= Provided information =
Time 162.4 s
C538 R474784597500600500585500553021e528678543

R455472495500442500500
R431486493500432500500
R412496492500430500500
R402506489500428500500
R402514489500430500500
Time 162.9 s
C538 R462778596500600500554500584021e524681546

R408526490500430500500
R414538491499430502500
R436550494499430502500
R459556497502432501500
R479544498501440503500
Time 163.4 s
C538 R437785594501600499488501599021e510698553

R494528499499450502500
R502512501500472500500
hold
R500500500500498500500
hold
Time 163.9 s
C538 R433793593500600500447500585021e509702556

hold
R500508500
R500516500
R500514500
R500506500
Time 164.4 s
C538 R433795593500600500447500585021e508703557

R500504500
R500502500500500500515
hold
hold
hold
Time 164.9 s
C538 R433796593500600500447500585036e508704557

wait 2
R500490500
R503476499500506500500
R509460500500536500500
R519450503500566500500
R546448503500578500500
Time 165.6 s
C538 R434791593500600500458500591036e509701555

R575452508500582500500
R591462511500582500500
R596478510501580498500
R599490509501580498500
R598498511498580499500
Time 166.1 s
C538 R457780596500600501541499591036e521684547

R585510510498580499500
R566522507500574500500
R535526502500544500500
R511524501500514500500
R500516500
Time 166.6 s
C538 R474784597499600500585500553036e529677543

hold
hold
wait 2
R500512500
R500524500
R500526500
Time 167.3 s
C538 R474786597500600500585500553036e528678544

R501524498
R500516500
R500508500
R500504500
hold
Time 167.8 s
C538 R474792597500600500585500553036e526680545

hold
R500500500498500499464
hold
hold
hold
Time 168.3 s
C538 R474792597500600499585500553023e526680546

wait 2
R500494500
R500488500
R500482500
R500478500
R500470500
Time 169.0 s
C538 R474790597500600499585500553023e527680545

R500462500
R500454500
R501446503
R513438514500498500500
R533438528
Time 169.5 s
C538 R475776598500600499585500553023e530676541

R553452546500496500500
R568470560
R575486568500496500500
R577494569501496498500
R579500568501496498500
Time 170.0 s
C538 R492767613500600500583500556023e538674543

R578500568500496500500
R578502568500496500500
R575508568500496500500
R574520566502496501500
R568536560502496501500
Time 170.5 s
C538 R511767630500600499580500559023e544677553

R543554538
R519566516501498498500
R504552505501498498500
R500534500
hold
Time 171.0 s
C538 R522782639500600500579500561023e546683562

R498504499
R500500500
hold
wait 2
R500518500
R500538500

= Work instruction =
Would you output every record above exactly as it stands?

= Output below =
Time 162.4 s
C538 R474784597500600500585500553021e528678543

R455472495500442500500
R431486493500432500500
R412496492500430500500
R402506489500428500500
R402514489500430500500
Time 162.9 s
C538 R462778596500600500554500584021e524681546

R408526490500430500500
R414538491499430502500
R436550494499430502500
R459556497502432501500
R479544498501440503500
Time 163.4 s
C538 R437785594501600499488501599021e510698553

R494528499499450502500
R502512501500472500500
hold
R500500500500498500500
hold
Time 163.9 s
C538 R433793593500600500447500585021e509702556

hold
R500508500
R500516500
R500514500
R500506500
Time 164.4 s
C538 R433795593500600500447500585021e508703557

R500504500
R500502500500500500515
hold
hold
hold
Time 164.9 s
C538 R433796593500600500447500585036e508704557

wait 2
R500490500
R503476499500506500500
R509460500500536500500
R519450503500566500500
R546448503500578500500
Time 165.6 s
C538 R434791593500600500458500591036e509701555

R575452508500582500500
R591462511500582500500
R596478510501580498500
R599490509501580498500
R598498511498580499500
Time 166.1 s
C538 R457780596500600501541499591036e521684547

R585510510498580499500
R566522507500574500500
R535526502500544500500
R511524501500514500500
R500516500
Time 166.6 s
C538 R474784597499600500585500553036e529677543

hold
hold
wait 2
R500512500
R500524500
R500526500
Time 167.3 s
C538 R474786597500600500585500553036e528678544

R501524498
R500516500
R500508500
R500504500
hold
Time 167.8 s
C538 R474792597500600500585500553036e526680545

hold
R500500500498500499464
hold
hold
hold
Time 168.3 s
C538 R474792597500600499585500553023e526680546

wait 2
R500494500
R500488500
R500482500
R500478500
R500470500
Time 169.0 s
C538 R474790597500600499585500553023e527680545

R500462500
R500454500
R501446503
R513438514500498500500
R533438528
Time 169.5 s
C538 R475776598500600499585500553023e530676541

R553452546500496500500
R568470560
R575486568500496500500
R577494569501496498500
R579500568501496498500
Time 170.0 s
C538 R492767613500600500583500556023e538674543

R578500568500496500500
R578502568500496500500
R575508568500496500500
R574520566502496501500
R568536560502496501500
Time 170.5 s
C538 R511767630500600499580500559023e544677553

R543554538
R519566516501498498500
R504552505501498498500
R500534500
hold
Time 171.0 s
C538 R522782639500600500579500561023e546683562

R498504499
R500500500
hold
wait 2
R500518500
R500538500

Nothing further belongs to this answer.